WebKit is the only engine that doesn’t support CSS escape sequences as per http://www.w3.org/TR/CSS21/syndata.html#characters. E.g. `\1d306 ` or `\01d306` are supposed to be escape sequences for the “tetragram for centre” symbol (U+1D306). It would be better for interoperability if WebKit supported these.
OTOH, escape sequences of the form `\d834\df06 ` (broken up in UTF-16 code units) do work in WebKit (although I cannot find any mention of these in the spec).
Side note: Gecko is the only engine that doesn’t support escape sequences of the form `\d834\df06 `. See https://bugzilla.mozilla.org/show_bug.cgi?id=717529.
Related issue: WebKit discards the entire declaration when a surrogate pair in the wrong order is used. http://jsfiddle.net/mathias/wvPdr/ Gecko, Opera and IE treat a surrogate pair in the wrong order as invalid and replace it with two U+FFFD characters. This seems like the most sensible thing to do.
Also see: http://lists.w3.org/Archives/Public/www-style/2012Jan/thread.html#msg536
The main issue reported here is already tracked as bug 74815. Let's use this bug for surrogates issues only.
As per http://lists.w3.org/Archives/Public/www-style/2012Feb/0006.html, the surrogate pair syntax for CSS escape sequences should NOT be supported. It should be removed from WebKit as soon as bug 74815 is fixed.
Created attachment 128232 [details]
CSS unicode patch
I have a draft solution of the problem which uses surrogate pairs.
What do you think about it?
Please don't use custom written arithmetics for UTF-16. There are macros for this in ICU, and we have versions of these for platforms that don't have ICU in wtf/unicode/UnicodeMacrosFromICU.h.
The most important part of this fix will be adding test cases, and making sure that all the changes agree with what other browsers do. For example, how should "\110000" be handled (the spec says "MAY", which is unhelpful)?
(In reply to comment #6)
> The most important part of this fix will be adding test cases, and making sure that all the changes agree with what other browsers do.

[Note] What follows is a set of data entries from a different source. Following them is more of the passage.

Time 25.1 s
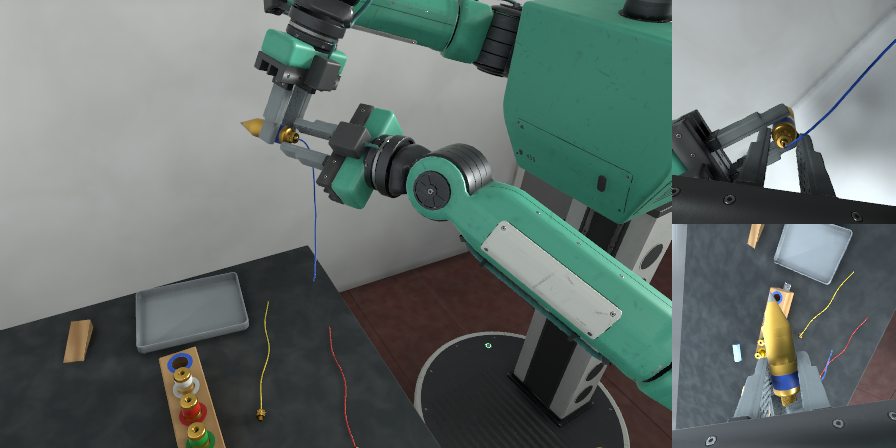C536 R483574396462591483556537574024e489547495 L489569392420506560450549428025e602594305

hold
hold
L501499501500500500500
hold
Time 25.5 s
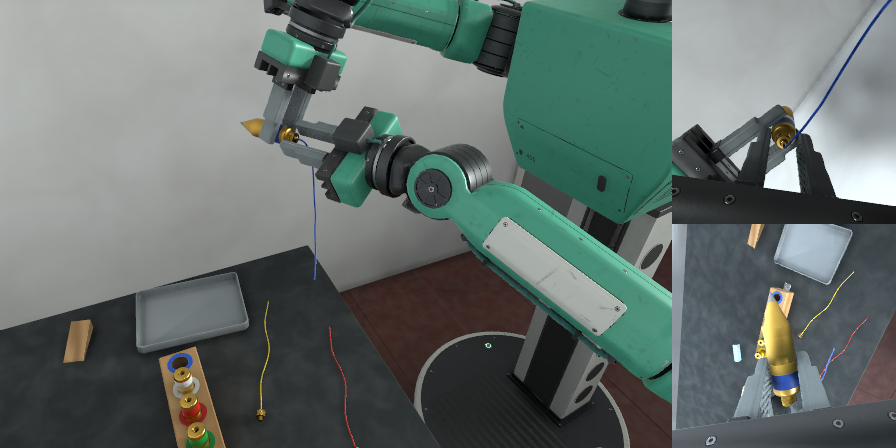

For example, how should "\110000" be handled (the spec says "MAY", which is unhelpful)?
See this thread: http://lists.w3.org/Archives/Public/www-style/2012Jan/thread.html#msg536 The consensus was that UAs that don’t follow the spec in this regard are buggy and should be fixed.
This e-mail thread is a great source of ideas for tests.

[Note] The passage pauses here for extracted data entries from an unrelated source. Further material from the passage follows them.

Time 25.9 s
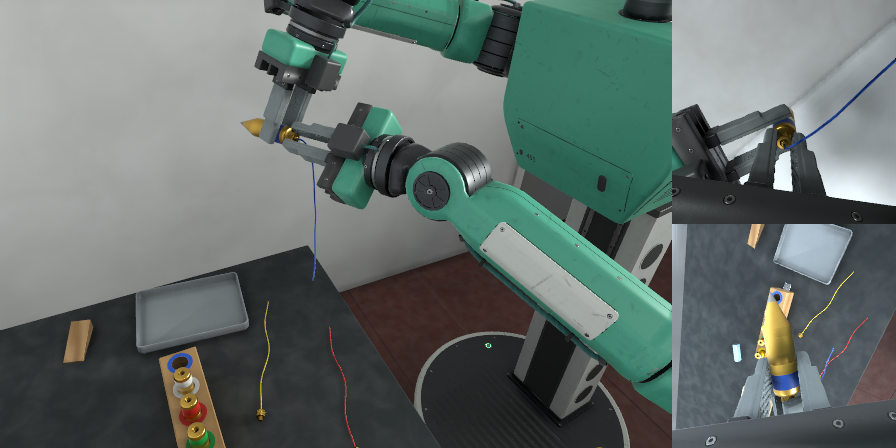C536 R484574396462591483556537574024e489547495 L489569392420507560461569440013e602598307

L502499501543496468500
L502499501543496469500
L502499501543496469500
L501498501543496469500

Created attachment 129463 [details]
Comment on attachment 129463 [details]
Attachment 129463 [details] did not pass qt-ews (qt):
Created attachment 131605 [details]
I have made some corrections on my patch; now it builds on Qt 4.8.
Since a couple of weeks passed since I uploaded my latest patch, it is going to be obsolete soon. Before that, I would like to know if it's correct or not. Could you guys take a look at it please? Thanks for advance: Szilárd.
The patch looks reasonable to me at cursory reading.
Comment on attachment 131605 [details]
View in context: https://bugs.webkit.org/attachment.cgi?id=131605&action=review
> + // Lead/High surrogate character
This comment looks useless.
> + *result = U16_LEAD(unicode);
> + ++result;
We can write this as: *result++ = U16_LEAD(unicode);
> + // Trail/Low surrogate character
This comment looks useless.
Created attachment 138091 [details]
Thank you for your suggestions and your ideas, and I fixed the patch also.
Comment on attachment 138091 [details]
Clearing flags on attachment: 138091
Committed r114876: <http://trac.webkit.org/changeset/114876>
All reviewed patches have been landed. Closing bug.